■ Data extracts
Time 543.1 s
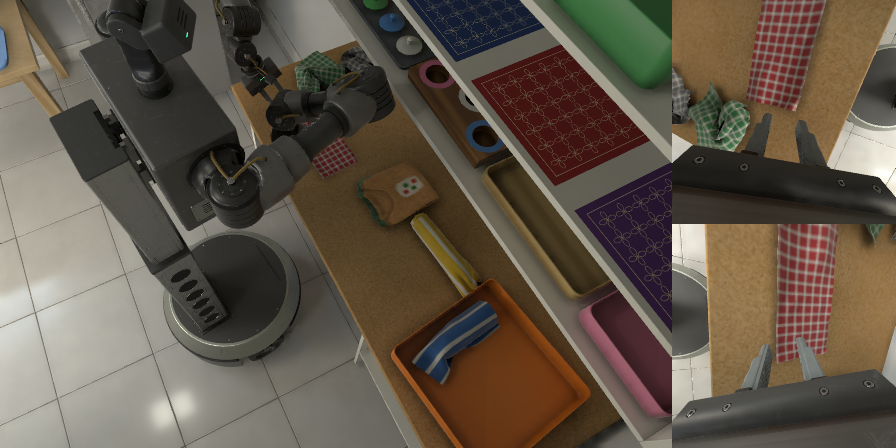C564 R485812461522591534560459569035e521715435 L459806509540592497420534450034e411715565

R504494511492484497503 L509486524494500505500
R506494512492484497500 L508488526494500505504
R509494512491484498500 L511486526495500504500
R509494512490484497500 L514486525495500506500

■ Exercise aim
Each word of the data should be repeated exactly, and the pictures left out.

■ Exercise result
Time 543.1 s
C564 R485812461522591534560459569035e521715435 L459806509540592497420534450034e411715565

R504494511492484497503 L509486524494500505500
R506494512492484497500 L508488526494500505504
R509494512491484498500 L511486526495500504500
R509494512490484497500 L514486525495500506500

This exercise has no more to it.